A few specific suggestions
When you come to the writing, remember that your story is for a child, grown-up or not grown-up, and that you must therefore make the language simple and vivid. Use a good many crude similes and metaphores. Be concrete in comparisons about size, shape, color, garb, and the like. Though you select your hero with care, you need make no fine distinctions of character, since broad strokes will be most effective. Endow your personages, both the hero and his enemy, with a few mannerisms and let them display these often. Get quickly into the action of the story and keep things lively to the end.
Working definition
Here is the working definition: A nursery saga is a narrative of imaginary events wherein is celebrated a hero of a more-or-less humble origin, a child's hero, who, by his own wit and energy, together with the possession of a charm, is enabled to do stupendous deeds, which bring to him material happiness.
Princess Helena the Fair
We say that we are wise folks, but our people dispute the fact, saying, "No, no, we were wiser than you are." But shaskas tell us that before our grandfathers had learned anything, before their grandfathers were born——
There lived in a certain land an old man of this kind who instructed his three sons in reading and writing and all book learning. Then he said to them, "Now, my children, when I die, mind you, come and read prayers over my grave."

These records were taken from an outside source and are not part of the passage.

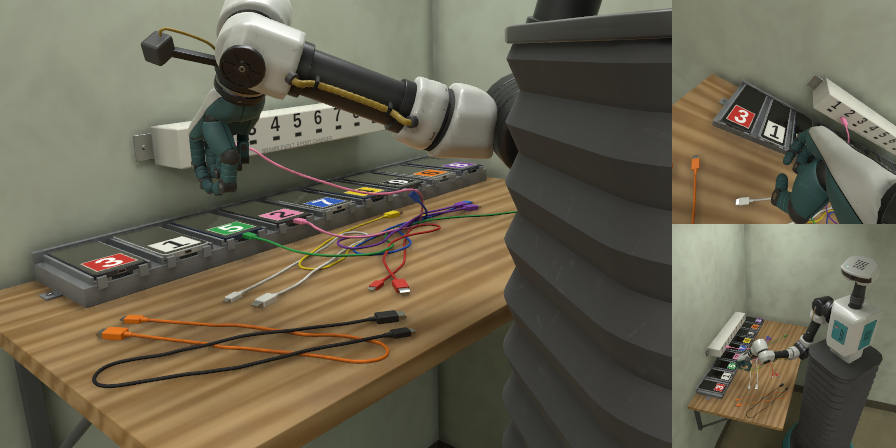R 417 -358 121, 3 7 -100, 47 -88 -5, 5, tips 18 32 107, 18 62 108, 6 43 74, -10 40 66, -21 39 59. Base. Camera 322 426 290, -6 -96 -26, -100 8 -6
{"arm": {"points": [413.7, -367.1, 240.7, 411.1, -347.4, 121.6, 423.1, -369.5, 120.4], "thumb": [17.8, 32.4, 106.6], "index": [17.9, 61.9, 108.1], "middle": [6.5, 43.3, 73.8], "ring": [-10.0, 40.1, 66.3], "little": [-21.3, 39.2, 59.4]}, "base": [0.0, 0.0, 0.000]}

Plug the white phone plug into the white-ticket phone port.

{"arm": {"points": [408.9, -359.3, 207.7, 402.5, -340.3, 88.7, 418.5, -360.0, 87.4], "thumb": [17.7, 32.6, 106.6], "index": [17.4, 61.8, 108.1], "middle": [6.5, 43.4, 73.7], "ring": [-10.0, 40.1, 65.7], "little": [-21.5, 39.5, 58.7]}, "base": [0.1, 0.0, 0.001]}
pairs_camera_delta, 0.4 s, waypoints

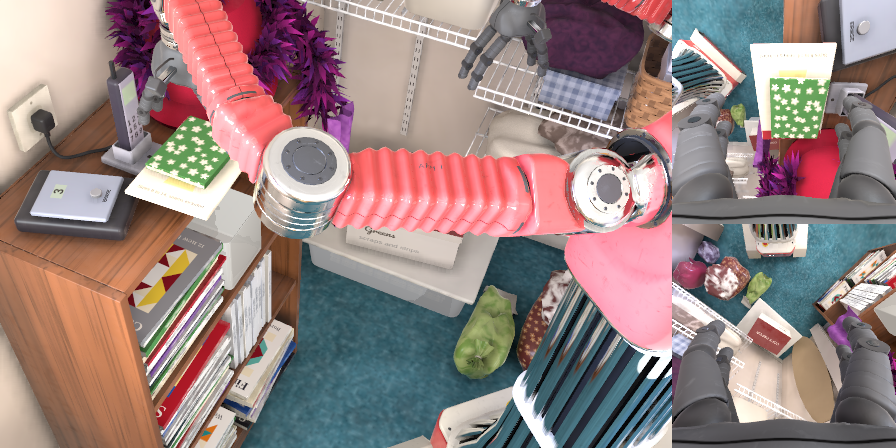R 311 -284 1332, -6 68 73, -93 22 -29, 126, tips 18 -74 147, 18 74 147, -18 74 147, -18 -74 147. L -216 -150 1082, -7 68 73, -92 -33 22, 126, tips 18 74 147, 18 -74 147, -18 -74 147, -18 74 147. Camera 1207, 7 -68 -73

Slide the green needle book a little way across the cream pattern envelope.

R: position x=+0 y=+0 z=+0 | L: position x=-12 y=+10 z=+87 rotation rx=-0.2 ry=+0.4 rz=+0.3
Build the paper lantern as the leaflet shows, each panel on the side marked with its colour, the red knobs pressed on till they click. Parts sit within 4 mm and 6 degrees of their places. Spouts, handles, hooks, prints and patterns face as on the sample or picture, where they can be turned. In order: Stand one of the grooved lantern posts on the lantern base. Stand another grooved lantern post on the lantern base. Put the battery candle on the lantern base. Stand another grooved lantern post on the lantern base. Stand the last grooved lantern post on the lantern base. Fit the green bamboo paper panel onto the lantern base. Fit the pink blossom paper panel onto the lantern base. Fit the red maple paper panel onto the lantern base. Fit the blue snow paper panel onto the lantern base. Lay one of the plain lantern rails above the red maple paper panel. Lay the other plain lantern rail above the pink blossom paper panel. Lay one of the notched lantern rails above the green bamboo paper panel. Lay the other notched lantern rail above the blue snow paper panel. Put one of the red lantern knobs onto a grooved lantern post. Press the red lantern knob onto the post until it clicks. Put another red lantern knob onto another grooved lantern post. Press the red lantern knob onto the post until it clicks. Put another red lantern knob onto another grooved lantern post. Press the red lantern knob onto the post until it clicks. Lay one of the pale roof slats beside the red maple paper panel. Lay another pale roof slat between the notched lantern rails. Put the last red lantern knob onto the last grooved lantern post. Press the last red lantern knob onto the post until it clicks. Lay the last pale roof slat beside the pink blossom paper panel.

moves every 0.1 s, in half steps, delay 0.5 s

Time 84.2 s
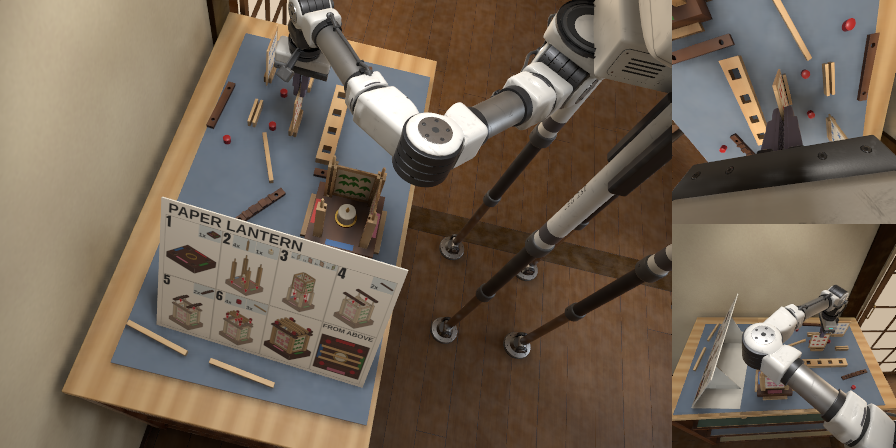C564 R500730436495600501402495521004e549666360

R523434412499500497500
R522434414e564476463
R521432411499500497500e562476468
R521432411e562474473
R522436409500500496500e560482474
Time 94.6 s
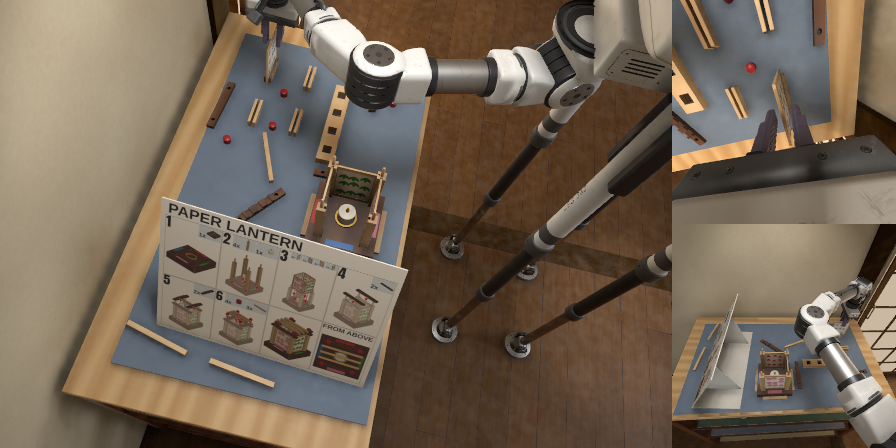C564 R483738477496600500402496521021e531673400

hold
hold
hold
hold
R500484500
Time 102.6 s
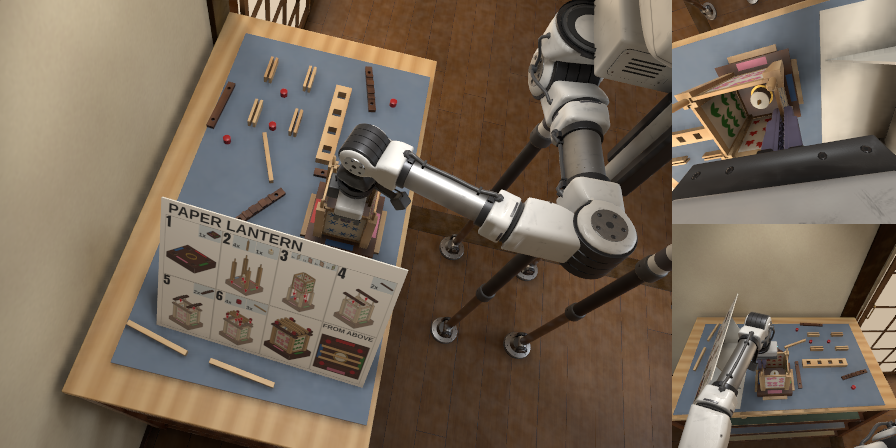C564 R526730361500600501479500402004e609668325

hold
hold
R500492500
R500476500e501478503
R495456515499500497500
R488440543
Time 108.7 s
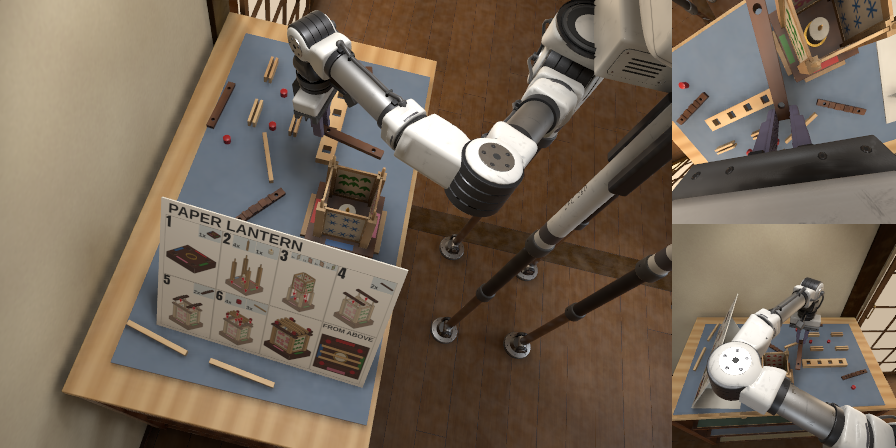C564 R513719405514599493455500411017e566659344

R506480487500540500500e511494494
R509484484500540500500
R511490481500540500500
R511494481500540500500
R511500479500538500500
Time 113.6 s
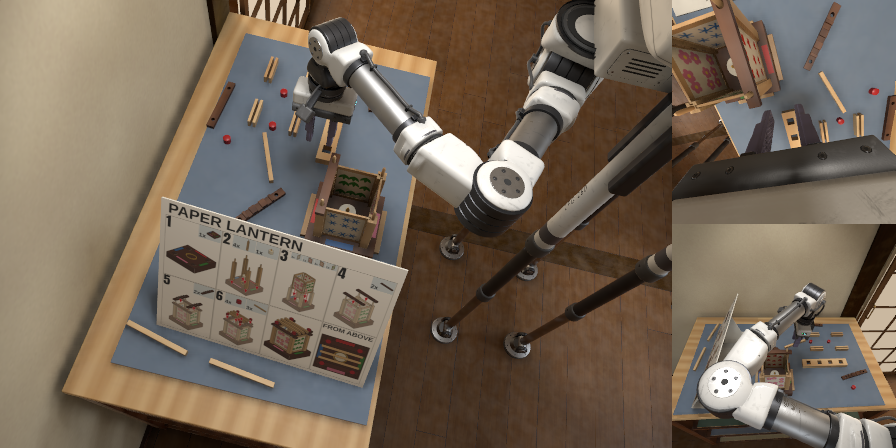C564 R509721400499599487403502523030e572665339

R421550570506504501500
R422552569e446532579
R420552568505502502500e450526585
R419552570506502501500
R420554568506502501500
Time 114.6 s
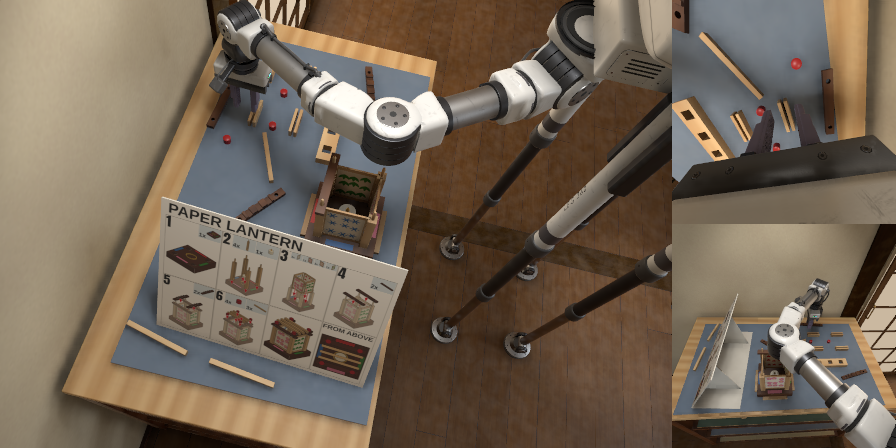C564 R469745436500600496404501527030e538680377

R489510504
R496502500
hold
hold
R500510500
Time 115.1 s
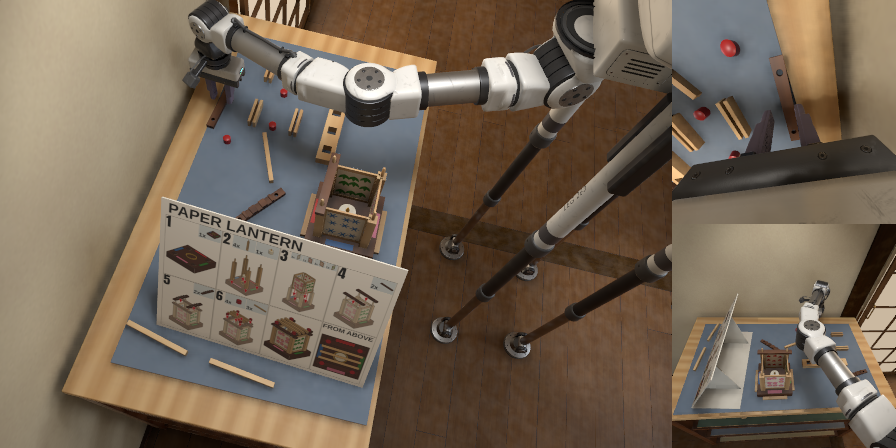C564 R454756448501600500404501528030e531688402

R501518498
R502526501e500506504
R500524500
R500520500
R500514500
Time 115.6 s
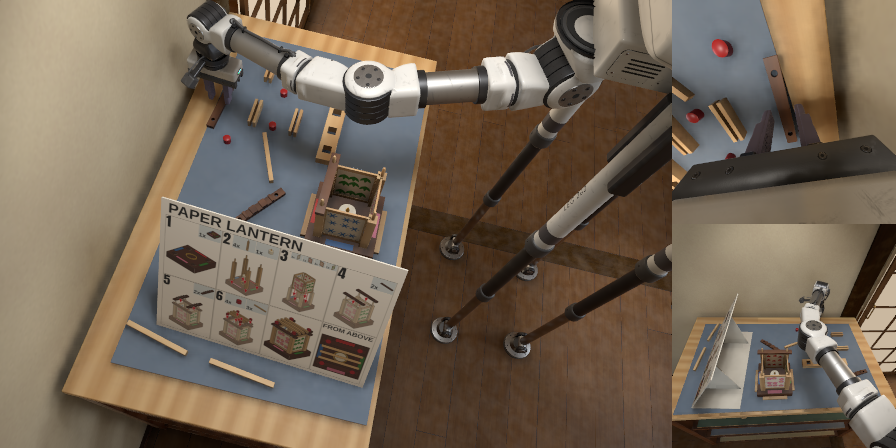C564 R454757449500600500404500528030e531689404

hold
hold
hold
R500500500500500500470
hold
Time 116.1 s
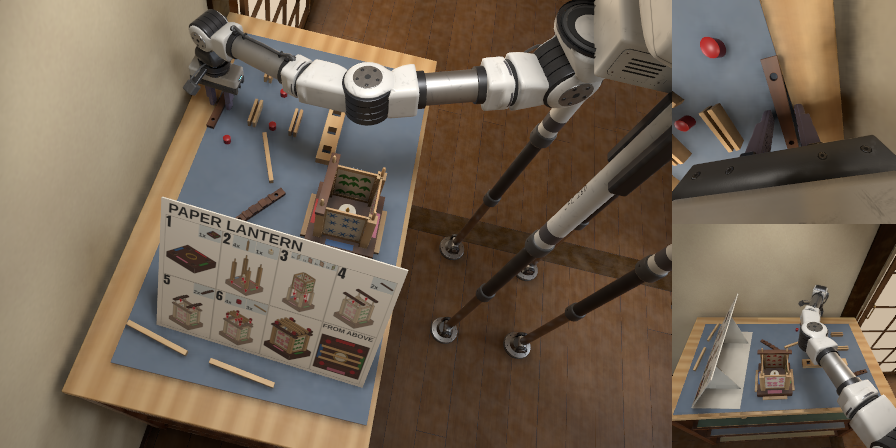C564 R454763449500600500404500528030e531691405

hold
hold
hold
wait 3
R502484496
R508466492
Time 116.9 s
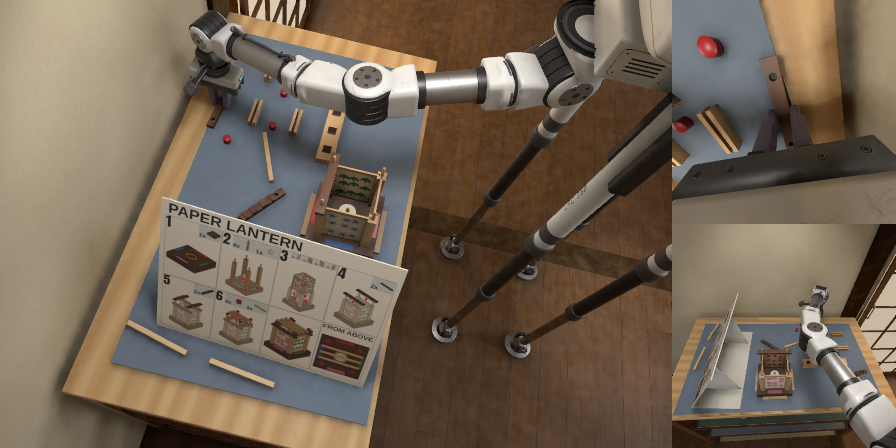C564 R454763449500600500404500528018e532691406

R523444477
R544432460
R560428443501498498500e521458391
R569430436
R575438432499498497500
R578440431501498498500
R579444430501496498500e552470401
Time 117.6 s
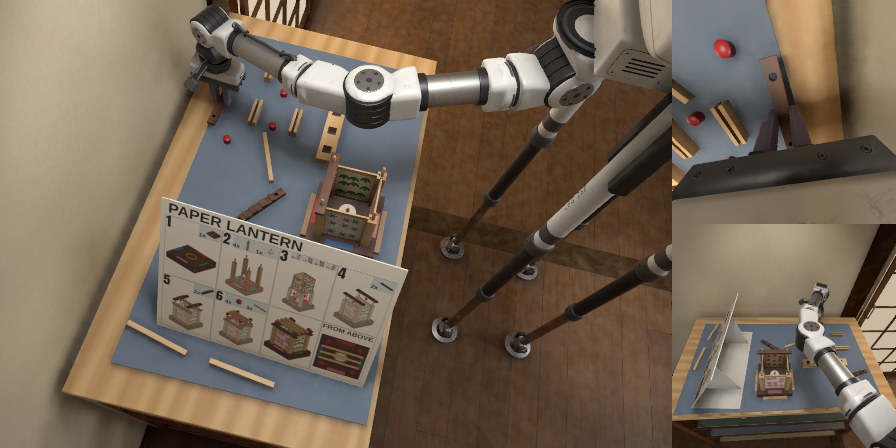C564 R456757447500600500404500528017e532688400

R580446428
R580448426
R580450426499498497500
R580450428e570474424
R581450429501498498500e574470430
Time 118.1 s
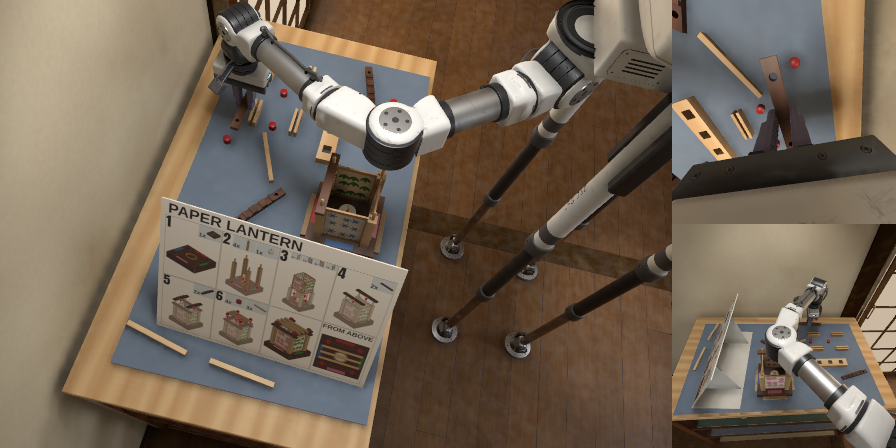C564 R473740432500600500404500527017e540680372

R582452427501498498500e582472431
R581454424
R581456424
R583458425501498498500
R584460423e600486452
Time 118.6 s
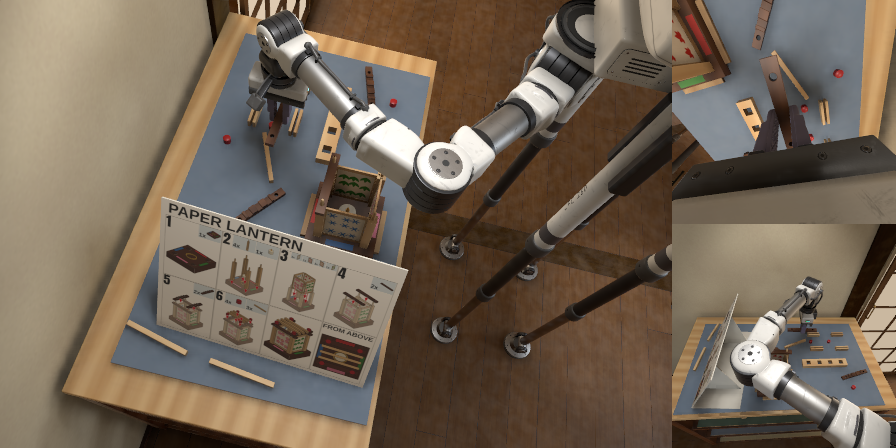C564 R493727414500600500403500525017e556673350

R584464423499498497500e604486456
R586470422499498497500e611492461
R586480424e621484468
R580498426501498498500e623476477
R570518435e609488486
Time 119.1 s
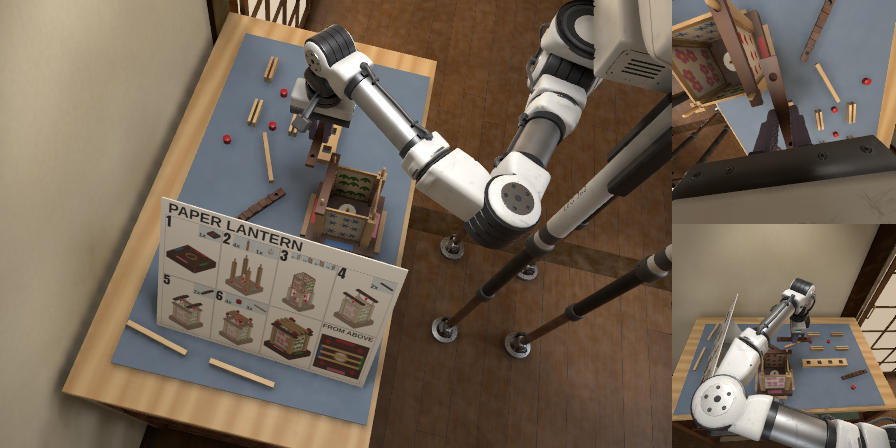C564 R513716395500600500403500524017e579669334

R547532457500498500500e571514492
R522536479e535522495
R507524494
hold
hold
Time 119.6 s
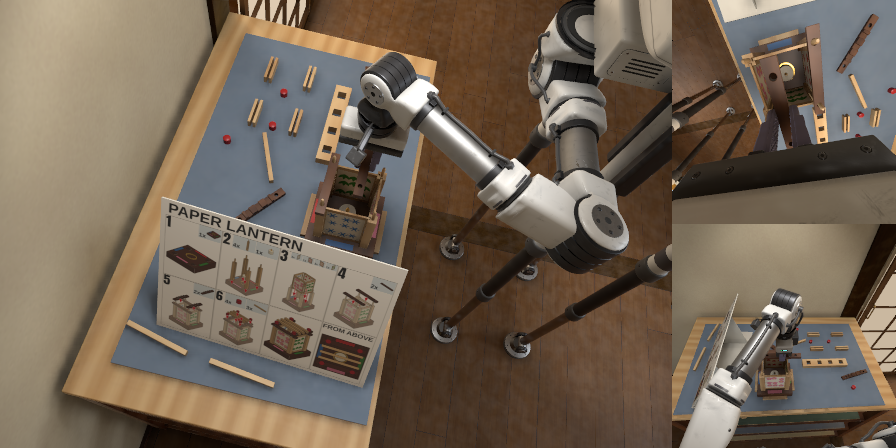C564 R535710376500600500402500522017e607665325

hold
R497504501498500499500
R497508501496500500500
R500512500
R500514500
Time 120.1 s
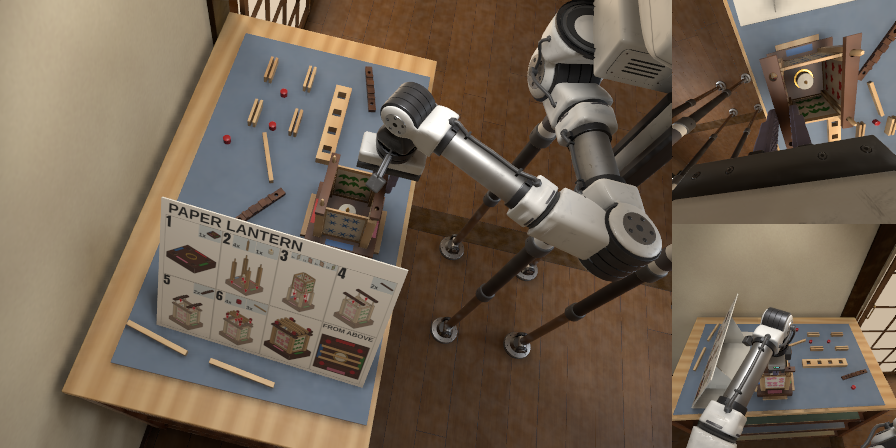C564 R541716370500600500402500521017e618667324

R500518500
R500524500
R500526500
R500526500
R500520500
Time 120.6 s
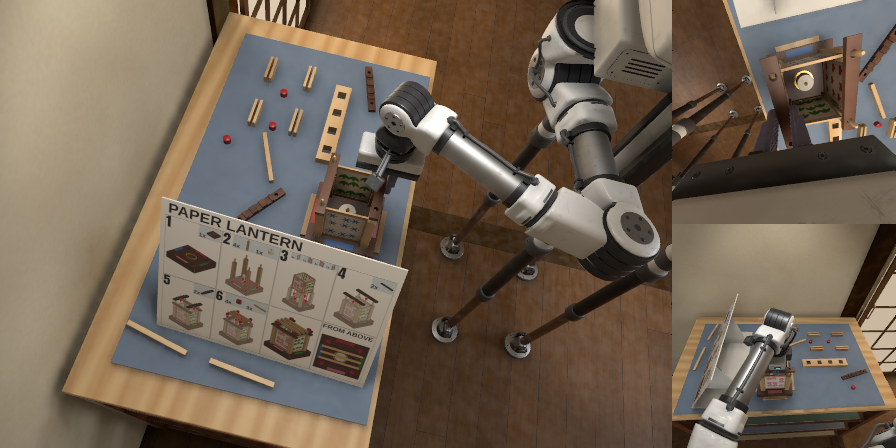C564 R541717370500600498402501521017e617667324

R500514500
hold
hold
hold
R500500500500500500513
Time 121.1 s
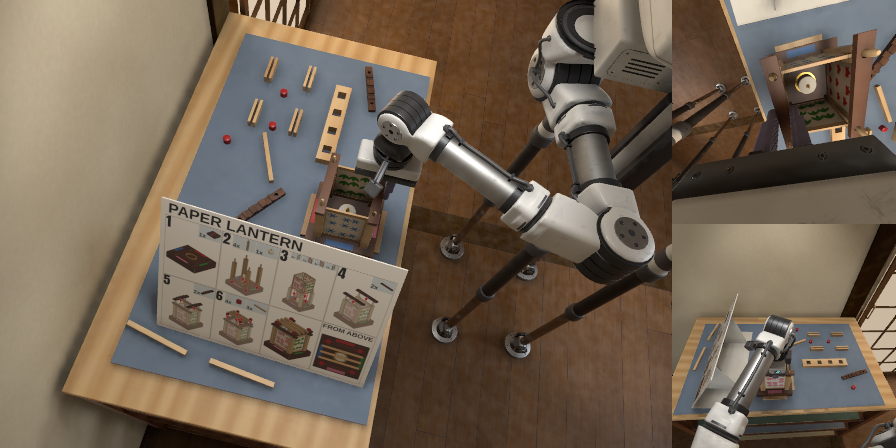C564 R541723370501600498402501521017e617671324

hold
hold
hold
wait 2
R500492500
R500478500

"Very good, father, very good," they replied.
The two elder brothers were such fine strapping fellows, so tall and stout! But as for the youngest one, Ivan, he was like a half-grown lad or a half-fledged duckling, terribly inferior to the others. Well, their old father died. At that very time there came tidings from the king that his daughter, the Princess Helena the Fair, had ordered a shrine to be built for her with twelve columns, with twelve rows of beams. In that shrine she was sitting upon a high throne and awaiting her bridegroom, the bold young youth who with a single bound of his swift steed should reach high enough to kiss her on the lips. A stir ran through the whole youth of the nation. They took to licking their lips and scratching their heads, and wondering to whose share so great an honor would fall.
"Brothers," said: Vanyusha (Ivan), "our father is dead; which of us is to read prayers over his grave?"